За примерами ходить недалеко: не надо было даже вставать из-за столика. В правой руке я держал стакан с бурбоном, в левой газету The Boston Globe («Бостонский Глобус»), где сообщалось, что именно в этот момент, на другом, Западном, берегу Соединенных Штатов, в точно таком же отеле Hyatt Regency, но в Сан-Франциско, Рам Дасс выступал перед толпой поклонников чуть ли не в две тысячи человек. В эпоху «свингующих шестидесятых» Рам Дасс носил имя Ричарда Альперта, профессора психологии в Гарварде. Но из Гарварда его уволили (в 1963-м) за участие в психоделических экспериментах с наркотиками под руководством гуру психоделики Тимоти Лири, чьими друзьями, воспитанниками и последователями были и Алан Гинсберг с битниками, и британские «Битлз», и все, при этом, социалисты. Теперь я понимаю, почему Гарвард в те годы назывался «Москва на реке Чарльз». Но из этой «Москвы» Ричард Альперт, как и вся эта компания, удалился — но не в Москву: с головой ушел в другой Восток — в восточную мистику, потом уехал в Индию, стал называться Рам Дасс и написал культовую книгу на эту тему под названием «Сейчас и здесь» с философией: остановись, мгновенье, ты прекрасно! Закончились все эти эксперименты тем, что Рам Дасс слег с тяжелейшим инсультом. Ему грозила афазия — потеря лексической памяти, утрата способности выражать свою мысль в словах. Но он преодолел этот недуг и вот, весной этого года, выпустил в свет книгу под названием «Всё еще здесь». Ее презентация и состоялась в отеле Hyatt Regency в Сан-Франциско, где Рам Дасс поделился с присутствующими несколько двусмысленной мудростью: «Поразительно, как мало требуется прошлого для нынешнего момента».

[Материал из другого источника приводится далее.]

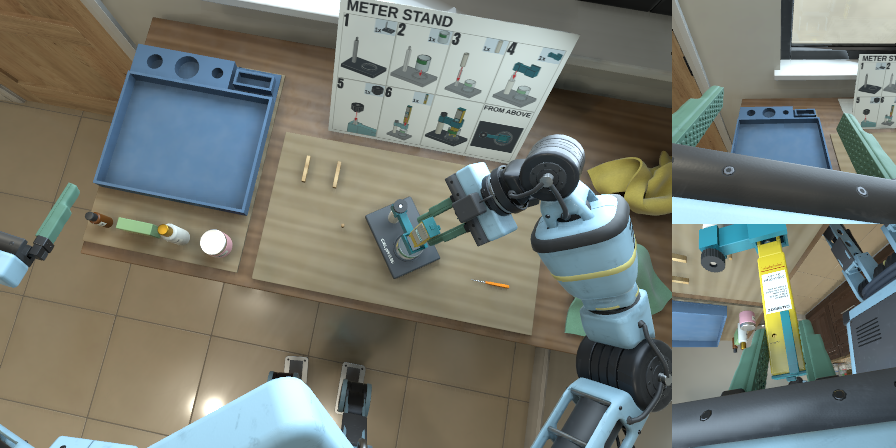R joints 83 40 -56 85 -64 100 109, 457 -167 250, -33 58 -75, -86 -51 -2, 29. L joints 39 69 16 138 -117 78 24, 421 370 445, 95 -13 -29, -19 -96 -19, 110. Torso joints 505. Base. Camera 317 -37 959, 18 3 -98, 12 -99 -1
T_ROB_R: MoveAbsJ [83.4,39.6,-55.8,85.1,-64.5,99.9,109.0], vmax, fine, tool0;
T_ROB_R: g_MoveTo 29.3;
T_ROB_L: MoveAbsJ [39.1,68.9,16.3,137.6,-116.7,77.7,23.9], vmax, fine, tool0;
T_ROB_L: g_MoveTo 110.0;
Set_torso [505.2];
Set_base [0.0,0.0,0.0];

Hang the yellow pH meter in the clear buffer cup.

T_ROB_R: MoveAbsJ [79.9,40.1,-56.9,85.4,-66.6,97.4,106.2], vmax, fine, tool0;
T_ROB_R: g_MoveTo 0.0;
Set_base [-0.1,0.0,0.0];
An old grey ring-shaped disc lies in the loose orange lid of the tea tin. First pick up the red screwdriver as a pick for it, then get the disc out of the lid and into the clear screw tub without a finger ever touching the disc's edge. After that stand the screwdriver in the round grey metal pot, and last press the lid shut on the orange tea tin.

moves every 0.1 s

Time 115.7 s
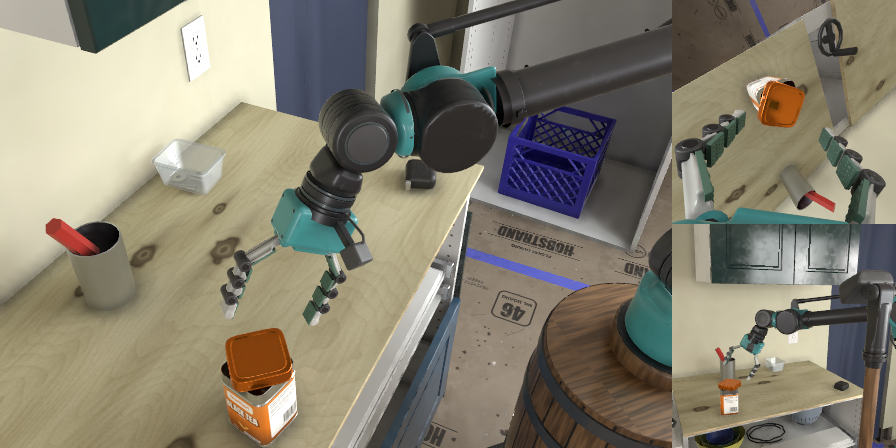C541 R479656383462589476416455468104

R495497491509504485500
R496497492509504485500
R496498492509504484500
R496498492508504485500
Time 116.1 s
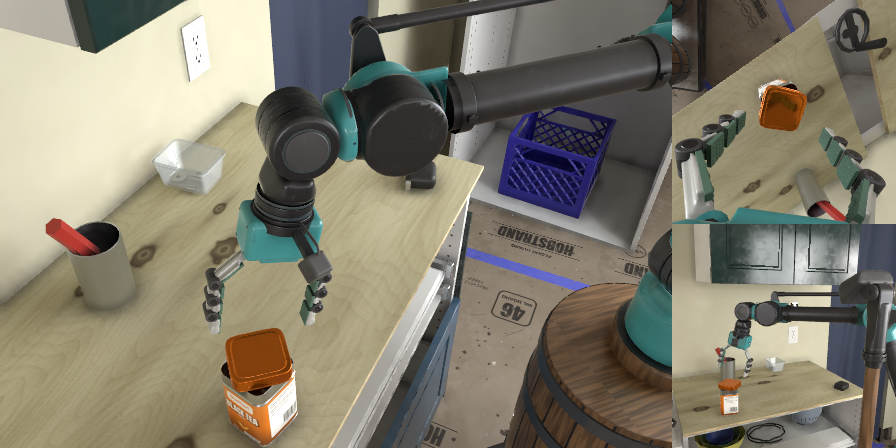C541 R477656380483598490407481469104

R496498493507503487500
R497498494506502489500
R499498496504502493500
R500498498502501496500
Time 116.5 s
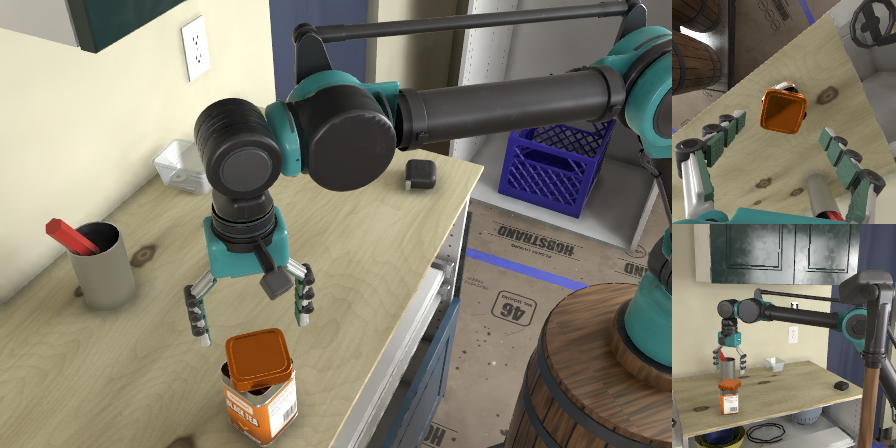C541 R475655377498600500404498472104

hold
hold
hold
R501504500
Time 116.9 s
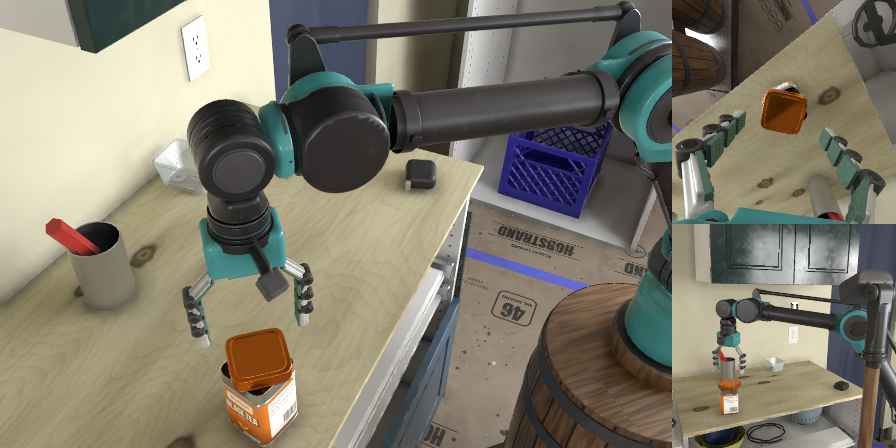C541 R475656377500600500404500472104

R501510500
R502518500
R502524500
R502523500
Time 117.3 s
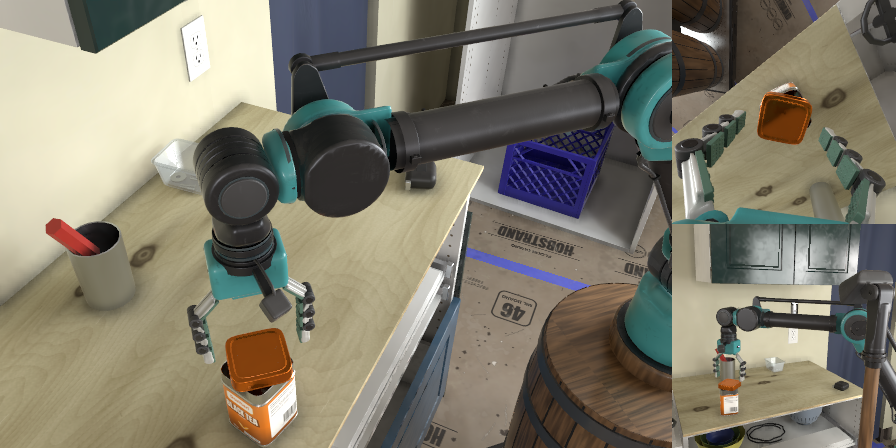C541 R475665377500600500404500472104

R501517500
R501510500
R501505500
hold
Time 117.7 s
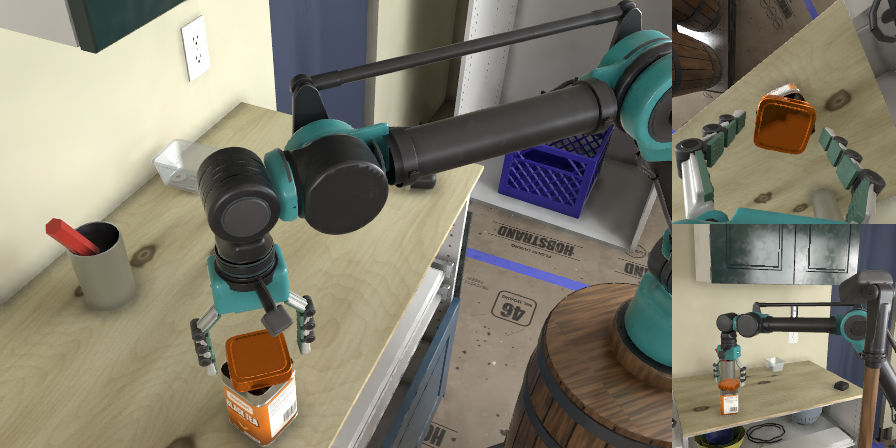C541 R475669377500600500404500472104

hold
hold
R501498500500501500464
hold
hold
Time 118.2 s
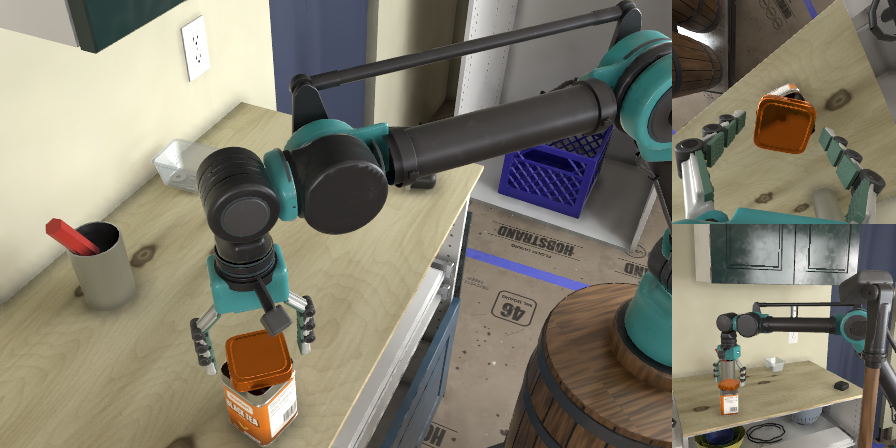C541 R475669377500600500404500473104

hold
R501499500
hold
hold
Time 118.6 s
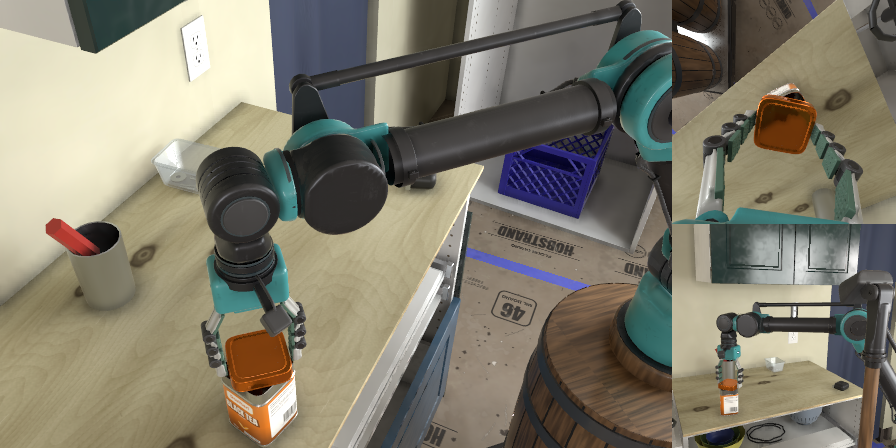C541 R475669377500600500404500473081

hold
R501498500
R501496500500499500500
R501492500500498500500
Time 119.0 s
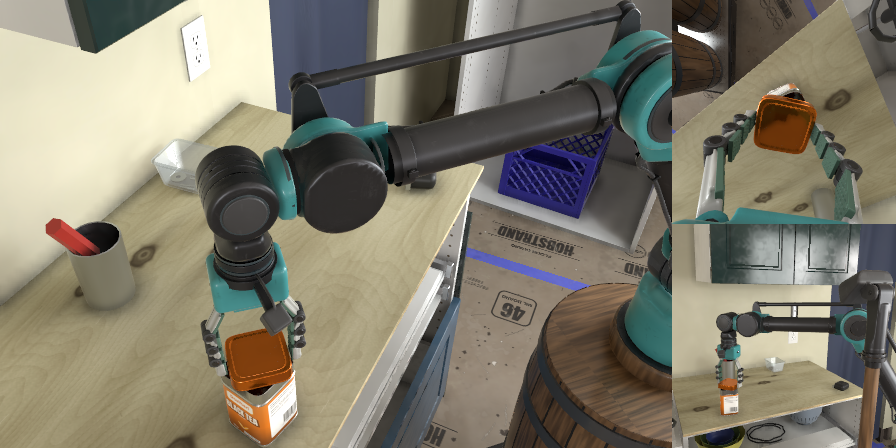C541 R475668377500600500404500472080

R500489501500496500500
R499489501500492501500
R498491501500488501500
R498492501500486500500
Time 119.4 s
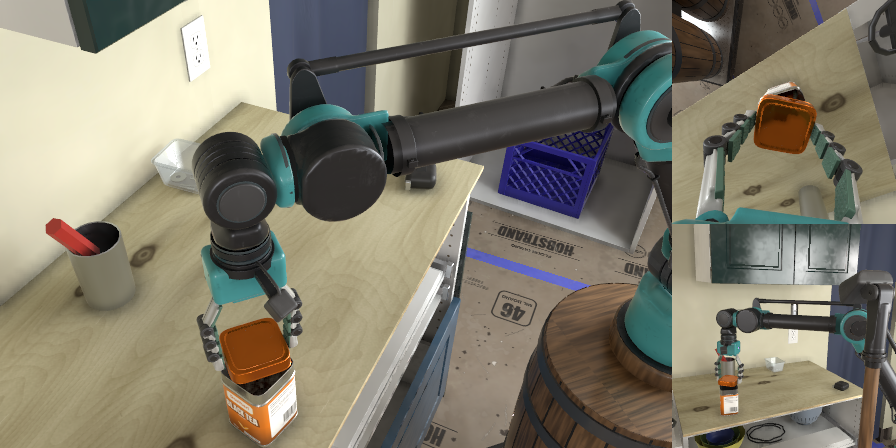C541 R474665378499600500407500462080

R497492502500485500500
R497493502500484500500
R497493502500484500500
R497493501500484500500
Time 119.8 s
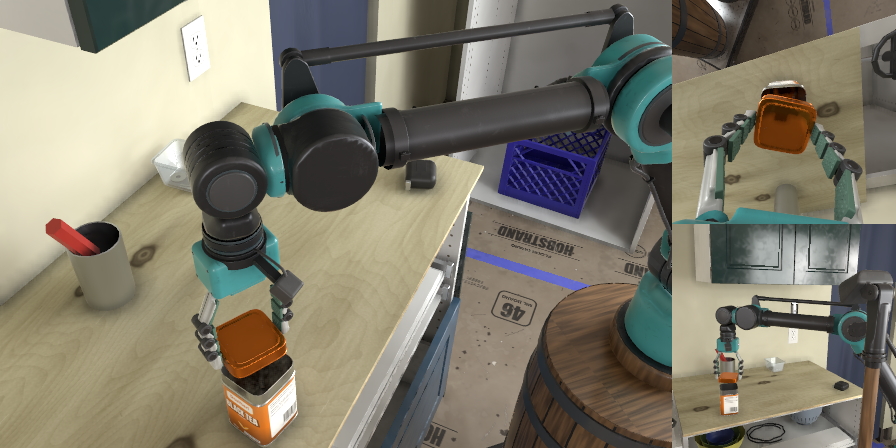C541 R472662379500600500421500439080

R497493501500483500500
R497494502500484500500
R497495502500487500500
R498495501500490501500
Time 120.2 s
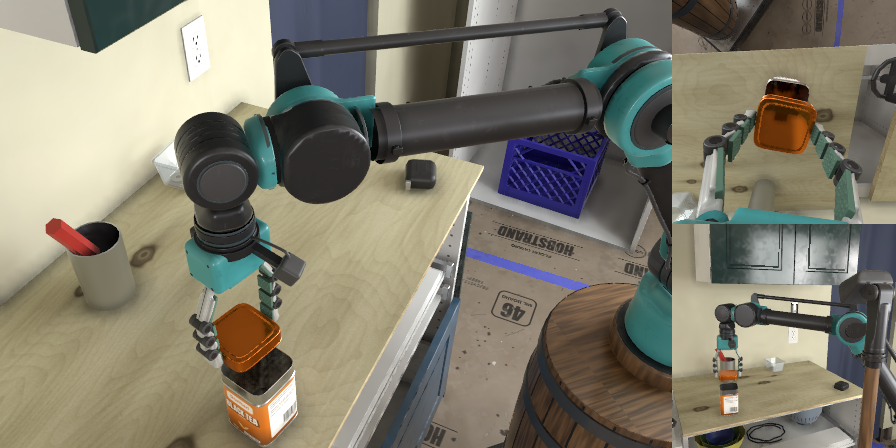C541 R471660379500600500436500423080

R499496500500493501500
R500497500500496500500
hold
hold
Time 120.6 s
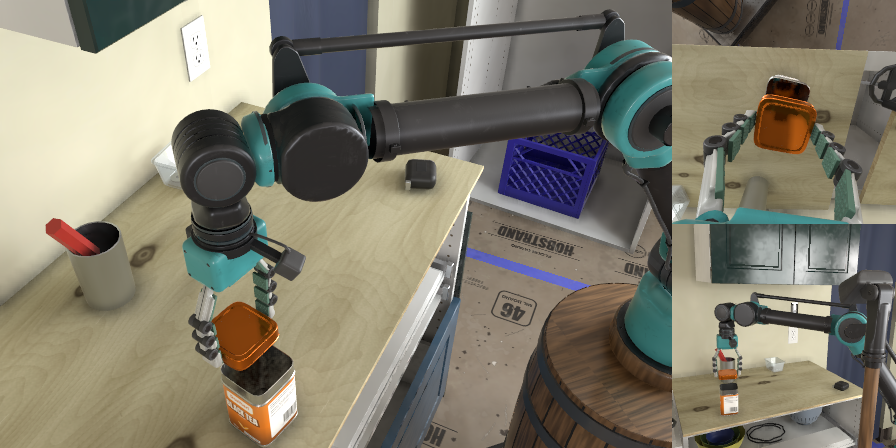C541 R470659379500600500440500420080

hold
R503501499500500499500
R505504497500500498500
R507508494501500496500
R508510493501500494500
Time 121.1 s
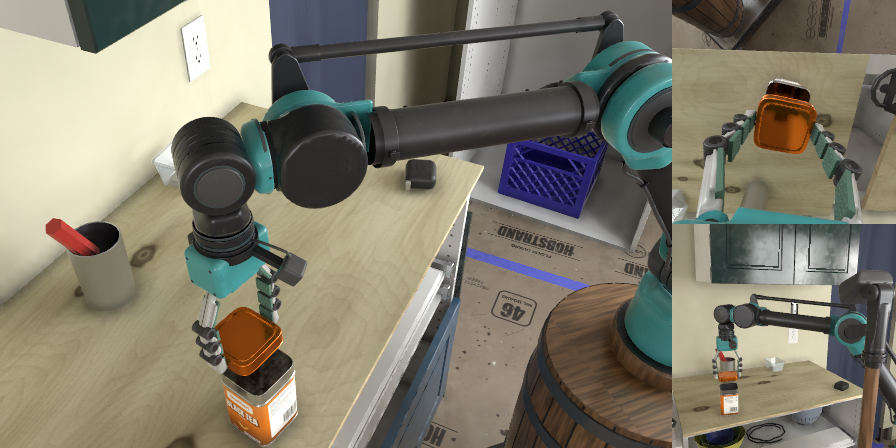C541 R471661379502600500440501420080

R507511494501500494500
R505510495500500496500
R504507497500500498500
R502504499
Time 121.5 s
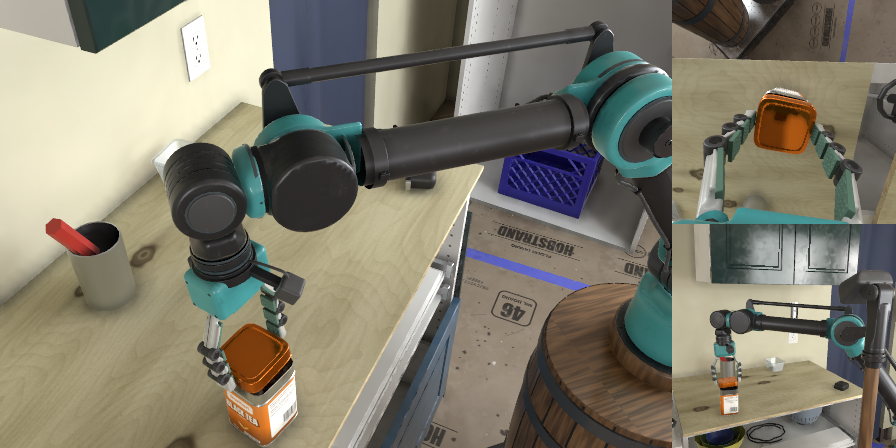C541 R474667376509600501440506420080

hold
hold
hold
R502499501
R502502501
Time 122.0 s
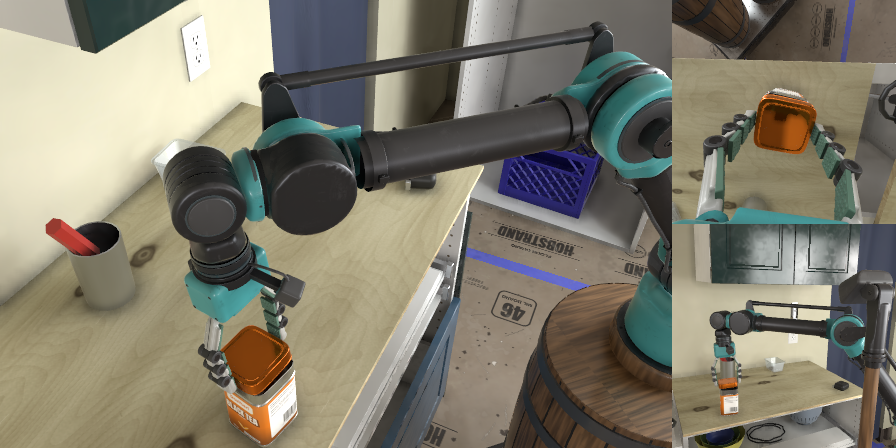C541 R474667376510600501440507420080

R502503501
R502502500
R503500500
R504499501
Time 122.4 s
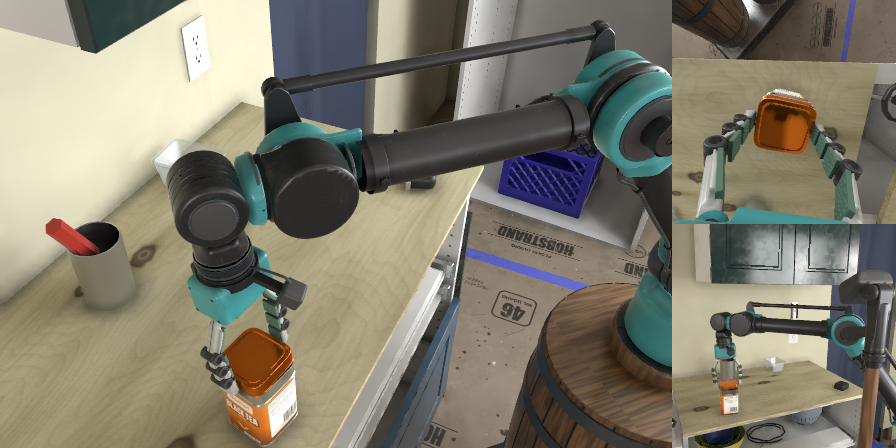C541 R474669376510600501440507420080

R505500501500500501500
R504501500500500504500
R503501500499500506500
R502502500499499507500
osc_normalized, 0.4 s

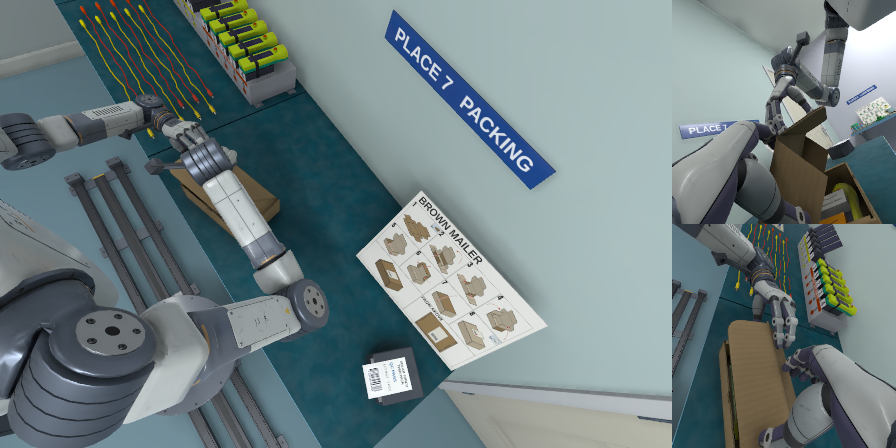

Когда-то я думал, что переписыванием прошлого под настоящий момент (как сказал бы Айзенберг — «с будущим в обнимку», или — «похлопывая прошлое по плечу») занимался только т. Сталин. У него, кстати, тоже были проблемы с левизной в коммунизме. Дело в том, что в Кремле никак не могли решить, по какую сторону от мумии Ленина класть мумию Сталина? По правую руку или по левую? Как жену или как мужа? В конце концов этих двух любовников пролетарской революции решили разлучить: Сталина из Мавзолея просто-напросто удалили. Сколько было разговоров на эту тему, сколько тут было скрыто символов и предназначений. И в Гарварде эта тема тоже муссировалась. В Гарварде я читал свою лекцию на отделении университета под названием Davis Center. Со стен лекционного зала на меня глядели фотографии легендарных членов-основателей этого центра. Всплывали почти мифические имена: Ричард Пайпс, Адам Улам — киты кремлеведения. Мыслящая интеллигенция зачитывалась статьями этих талмудических толкователей противостояния Востока и Запада. С каким трепетом мы вчитывались в каббалистические расшифровки тайных интенций и загадочной машинерии мистического Политбюро за готическим железным занавесом. Блаженная эпоха, когда все знали, кто прав, а кто виноват. Как быстро все это куда-то грохнулось, как будто с тридцать третьего этажа.

Это было время, когда университетские профессора делились на тех, кто принципиально пользовался наркотиками, и тех, кто с не меньшей принципиальностью употреблял алкоголь. Могу поручиться, что в ту эпоху, когда Ричард Альперт (Рам Дасс) курил гашиш, Ричард Пайпс, скажем, пил водку-мартини. И в этом, кроме всего прочего, была еще и разница в понимании внешней и внутренней свободы, в склонности к восточному наркотическому сну или к алкогольной западной горячке. Подобный раскол происходит в каждом поколении, и пример тому — писатели, выразители народных чаяний. Скажем, среди представителей Озерной школы старший — Вордсворт — пил вино и виски, а младший — Кольридж — употреблял исключительно опиум. В России шестидесятых Веничка Ерофеев знаменит своими алкогольными делириумами, в то время как герои Пелевина ширяются и курят анашу. Собственно, эффект, в конечном счете, один: перестаешь отличать левостороннее от правостороннего движения, куда несется твой столик, когда за окном темно и трудно сказать, где Запад, где — Восток, кто — правые силы, кто — левое крыло.